There have been previous efforts to speed drug approval. In 1988, the FDA formalized its “fast track” designation, and in 1992, the agency created the “accelerated approval” process to allow drugs to go ahead with even earlier-stage data if they are intended to treat a life-threatening or serious illness.

On average, it takes about 12 years to get a drug from the research phase to patient. Only five in 5,000 drugs in preclinical testing make it to human trials, and only one in five is ever approved for human use.

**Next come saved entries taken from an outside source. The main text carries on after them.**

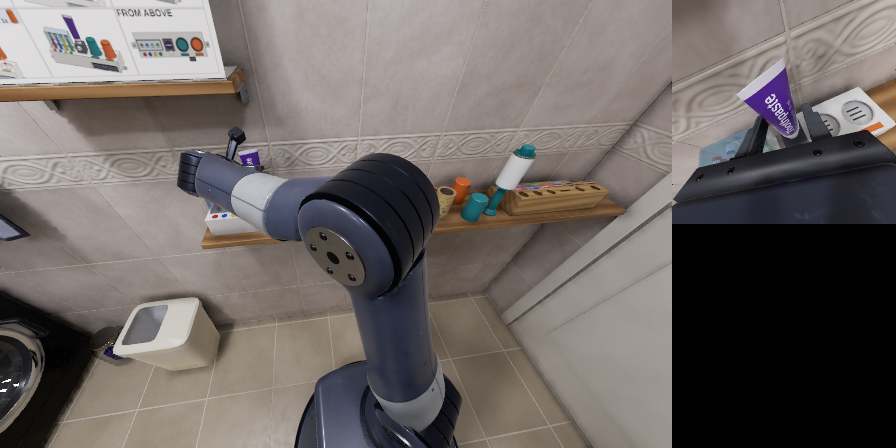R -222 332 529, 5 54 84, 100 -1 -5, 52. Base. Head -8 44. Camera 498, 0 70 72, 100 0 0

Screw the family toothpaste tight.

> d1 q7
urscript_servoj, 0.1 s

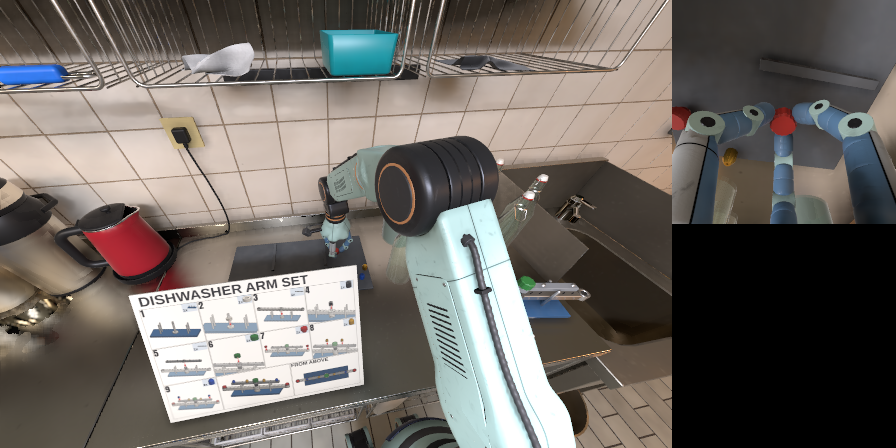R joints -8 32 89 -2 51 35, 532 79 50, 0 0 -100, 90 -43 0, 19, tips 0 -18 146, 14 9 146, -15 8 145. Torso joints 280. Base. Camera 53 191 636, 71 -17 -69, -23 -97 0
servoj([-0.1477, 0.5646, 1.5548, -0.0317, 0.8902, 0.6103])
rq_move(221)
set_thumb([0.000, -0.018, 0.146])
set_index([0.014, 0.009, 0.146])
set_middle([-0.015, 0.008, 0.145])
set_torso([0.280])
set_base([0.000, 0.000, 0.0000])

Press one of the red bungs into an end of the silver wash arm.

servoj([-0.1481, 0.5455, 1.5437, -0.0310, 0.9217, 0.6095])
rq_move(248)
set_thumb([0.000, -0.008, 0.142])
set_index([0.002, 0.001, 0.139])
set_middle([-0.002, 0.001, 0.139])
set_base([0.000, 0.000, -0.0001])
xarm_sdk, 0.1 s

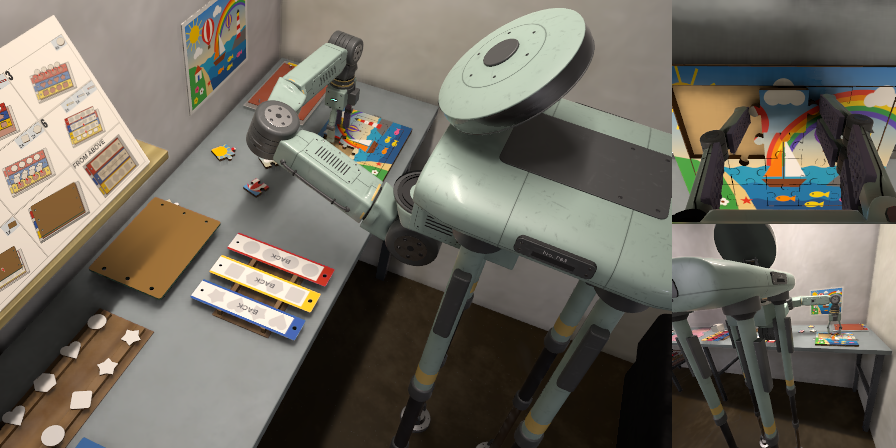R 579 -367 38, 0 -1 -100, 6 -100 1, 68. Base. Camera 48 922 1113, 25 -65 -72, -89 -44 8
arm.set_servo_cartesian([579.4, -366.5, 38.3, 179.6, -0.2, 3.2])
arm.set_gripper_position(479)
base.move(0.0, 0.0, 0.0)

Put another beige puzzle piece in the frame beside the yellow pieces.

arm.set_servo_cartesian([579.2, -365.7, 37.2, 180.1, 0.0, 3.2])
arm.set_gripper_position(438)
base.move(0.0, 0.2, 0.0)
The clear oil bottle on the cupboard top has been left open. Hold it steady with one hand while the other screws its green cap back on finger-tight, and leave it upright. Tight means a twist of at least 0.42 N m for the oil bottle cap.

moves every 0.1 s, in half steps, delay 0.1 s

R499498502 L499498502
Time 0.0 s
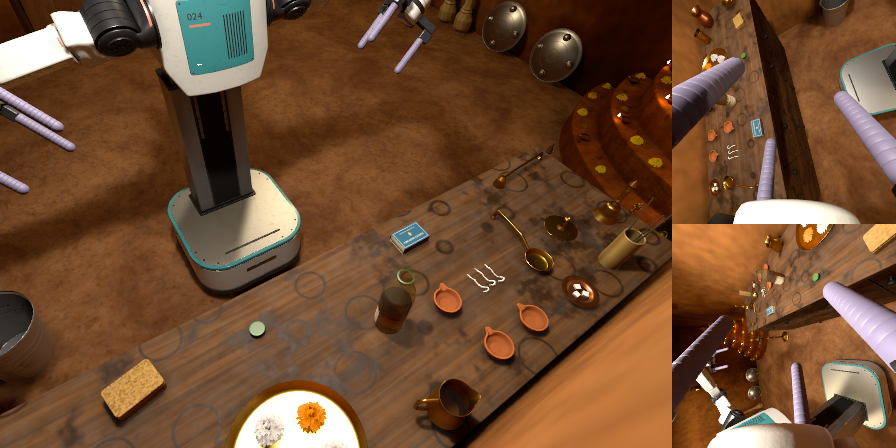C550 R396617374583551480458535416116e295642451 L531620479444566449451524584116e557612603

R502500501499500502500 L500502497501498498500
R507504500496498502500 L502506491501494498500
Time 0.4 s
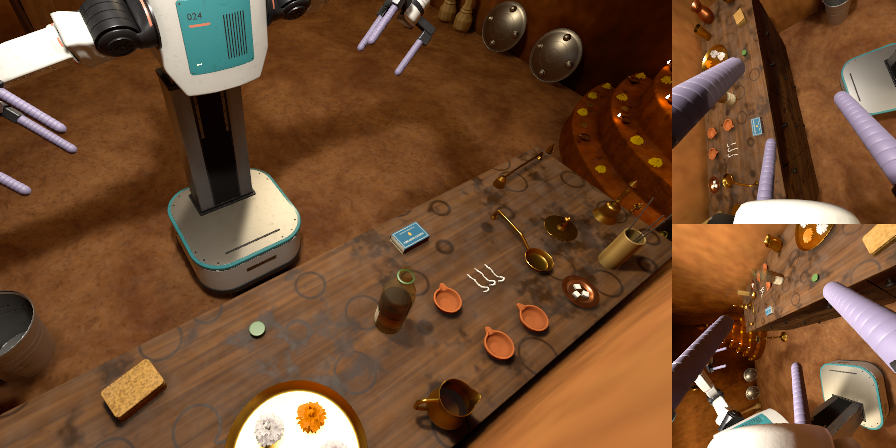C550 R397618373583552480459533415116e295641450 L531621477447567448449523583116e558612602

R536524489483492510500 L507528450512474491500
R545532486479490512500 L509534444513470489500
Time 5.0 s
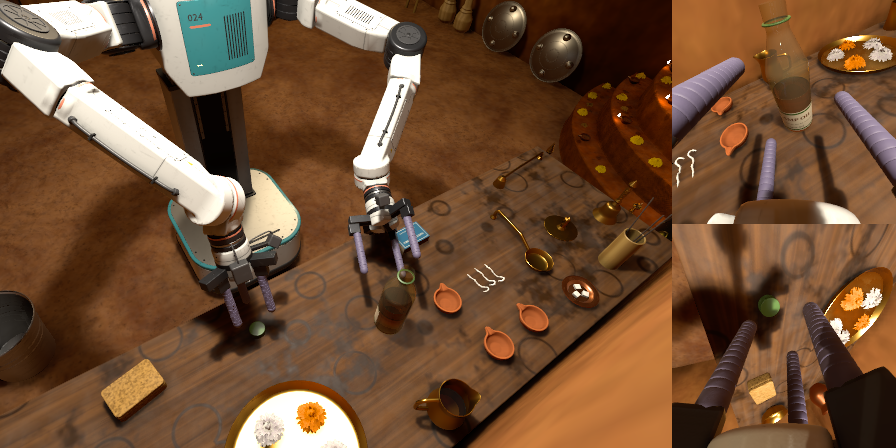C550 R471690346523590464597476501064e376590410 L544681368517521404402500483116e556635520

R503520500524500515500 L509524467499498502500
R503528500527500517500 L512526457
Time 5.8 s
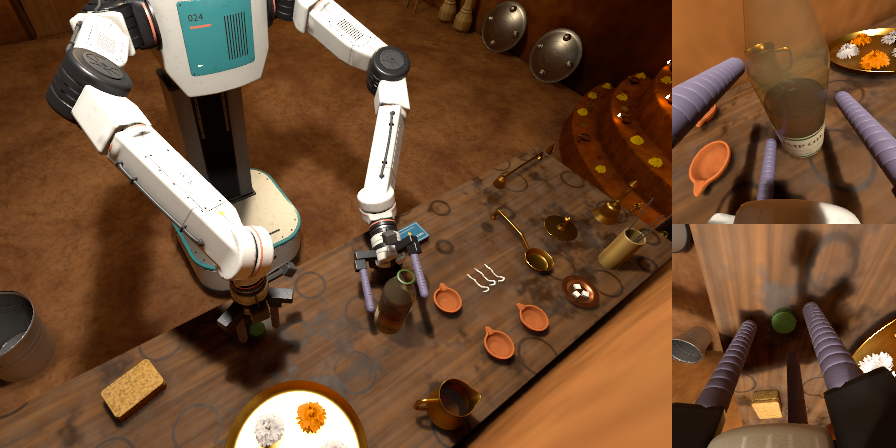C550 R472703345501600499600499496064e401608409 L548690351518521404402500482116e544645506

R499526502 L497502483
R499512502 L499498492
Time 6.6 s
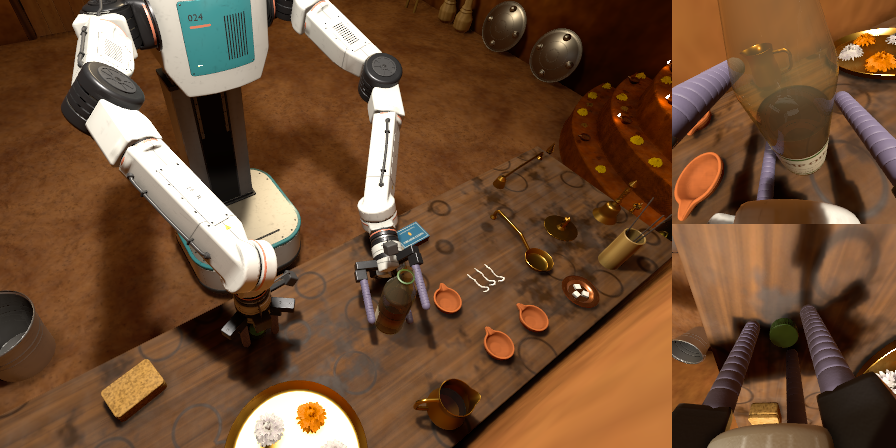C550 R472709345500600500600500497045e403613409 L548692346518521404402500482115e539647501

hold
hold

A 2015 independent analysis of drugs approved using the accelerated processing time found that the trend toward faster approval “is being driven by drugs that are not first in class and thus potentially are less innovative.”

Other studies have showed that some drugs approved using this quicker process had a large number of adverse events that required additional warning labels.

Downing said the new study is a good argument for continuous monitoring of the safety of drugs “throughout their life cycle.”